REGULAR RESEARCH PAPERS |
Genetic analysis of Slipper/Mixed Lineage Kinase reveals requirements in multiple JNK-dependent morphogenetic events during Drosophila development
Stephanie Polaski 1, Lisa Whitney 1, Barbara White Barker 1 and Beth Stronach 1*
1 University of Pittsburgh
* To whom correspondence should be addressed. E-mail: stronach{at}pitt.edu.

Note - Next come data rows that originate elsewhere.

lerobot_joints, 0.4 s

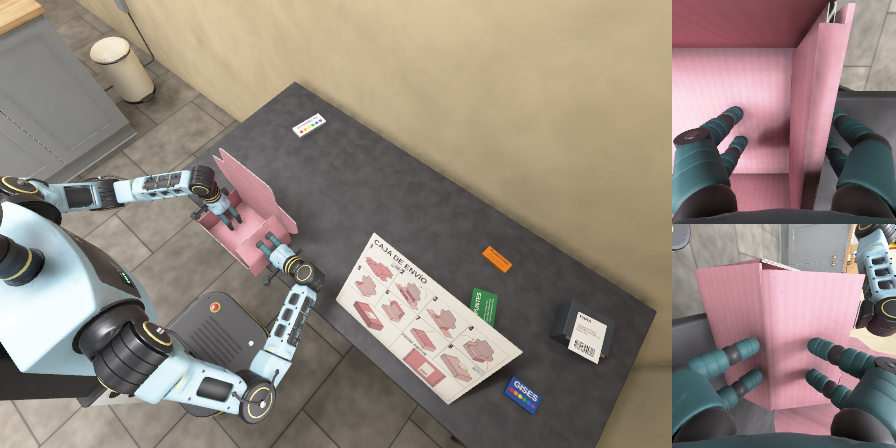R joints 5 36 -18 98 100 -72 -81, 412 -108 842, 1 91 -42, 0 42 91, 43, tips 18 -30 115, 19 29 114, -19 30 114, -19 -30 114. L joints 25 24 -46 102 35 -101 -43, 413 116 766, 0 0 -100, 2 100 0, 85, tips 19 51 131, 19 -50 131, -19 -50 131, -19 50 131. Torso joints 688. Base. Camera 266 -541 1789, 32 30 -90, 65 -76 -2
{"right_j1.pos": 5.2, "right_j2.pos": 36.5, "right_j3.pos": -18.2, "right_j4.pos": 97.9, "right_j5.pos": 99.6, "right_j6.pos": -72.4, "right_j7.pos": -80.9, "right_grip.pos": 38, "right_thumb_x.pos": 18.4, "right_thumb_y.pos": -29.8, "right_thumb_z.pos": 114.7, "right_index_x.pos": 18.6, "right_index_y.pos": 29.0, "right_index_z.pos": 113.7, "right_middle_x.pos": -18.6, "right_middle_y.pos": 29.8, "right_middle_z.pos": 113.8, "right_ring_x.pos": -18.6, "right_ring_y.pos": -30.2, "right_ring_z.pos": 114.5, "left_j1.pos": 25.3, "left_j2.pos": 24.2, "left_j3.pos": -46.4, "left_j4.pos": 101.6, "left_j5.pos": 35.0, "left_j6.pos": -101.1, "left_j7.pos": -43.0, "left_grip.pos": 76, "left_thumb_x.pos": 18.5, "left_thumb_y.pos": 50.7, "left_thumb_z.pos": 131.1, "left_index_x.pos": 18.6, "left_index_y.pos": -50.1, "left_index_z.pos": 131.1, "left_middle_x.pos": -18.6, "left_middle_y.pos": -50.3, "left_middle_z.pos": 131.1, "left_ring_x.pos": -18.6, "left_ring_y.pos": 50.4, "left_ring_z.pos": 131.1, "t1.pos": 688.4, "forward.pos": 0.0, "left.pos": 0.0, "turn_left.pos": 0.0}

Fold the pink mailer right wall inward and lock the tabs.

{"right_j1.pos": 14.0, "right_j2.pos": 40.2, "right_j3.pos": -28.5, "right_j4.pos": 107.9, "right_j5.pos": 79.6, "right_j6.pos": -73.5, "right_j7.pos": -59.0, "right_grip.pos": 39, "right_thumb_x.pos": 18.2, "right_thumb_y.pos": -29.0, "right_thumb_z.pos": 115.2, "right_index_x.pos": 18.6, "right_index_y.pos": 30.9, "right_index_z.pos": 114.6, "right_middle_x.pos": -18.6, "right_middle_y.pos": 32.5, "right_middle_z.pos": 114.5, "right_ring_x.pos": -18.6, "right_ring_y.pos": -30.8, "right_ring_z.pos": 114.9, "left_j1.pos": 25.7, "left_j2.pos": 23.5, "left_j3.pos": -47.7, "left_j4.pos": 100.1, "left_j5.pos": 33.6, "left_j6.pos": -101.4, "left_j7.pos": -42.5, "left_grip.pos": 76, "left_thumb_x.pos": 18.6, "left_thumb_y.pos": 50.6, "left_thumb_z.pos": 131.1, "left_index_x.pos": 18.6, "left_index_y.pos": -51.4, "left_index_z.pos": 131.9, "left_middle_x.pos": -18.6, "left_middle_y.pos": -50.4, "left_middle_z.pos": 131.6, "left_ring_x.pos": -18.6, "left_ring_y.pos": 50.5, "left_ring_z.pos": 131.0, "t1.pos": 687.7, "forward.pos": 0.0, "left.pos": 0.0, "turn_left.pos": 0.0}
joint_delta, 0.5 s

Submitted on January 31, 2006
Revised on April 22, 2006
Accepted on 24 July 2006
Mixed Lineage Kinases (MLKs) function as Jun-N-terminal kinase (JNK) kinase kinases to transduce extracellular signals during development and homeostasis in adults. slipper (slpr), which encodes the Drosophila homolog of mammalian MLKs, has previously been implicated in activation of the JNK pathway during embryonic dorsal epidermal closure. To further define the specific functions of SLPR, we analyzed the phenotypic consequences of slpr loss- and gain-of-function throughout development, using a semi-viable maternal effect allele and wildtype or dominant negative transgenes. From these analyses we confirm that failure of dorsal closure is the null phenotype in slpr germline clones. In addition, there is a functional maternal contribution, which can suffice for embryogenesis in the zygotic null mutant, but rarely suffices for pupal metamorphosis, revealing later functions for slpr as the maternal contribution is depleted. Zygotic null mutants that eclose as adults display an array of morphological defects, many of which are shared by hep mutant animals, deficient in the JNK kinase (JNKK/MKK7) substrate for SLPR, suggesting that the defects observed in slpr mutants primarily reflect loss of hep-dependent JNK activation. Consistent with this, the maternal slpr contribution is sensitive to the dosage of positive and negative JNK pathway regulators, which attenuate or potentiate SLPR-dependent signaling in development. Though SLPR and TAK1, another JNKKK family member, are differentially used in dorsal closure and TNF/Eiger-stimulated apoptosis, respectively, a Tak1 mutant shows dominant genetic interactions with slpr suggesting potential redundant or combinatorial functions. Finally, we demonstrate that SLPR overexpression can induce ectopic JNK signaling and that the SLPR protein is enriched at the epithelial cell cortex.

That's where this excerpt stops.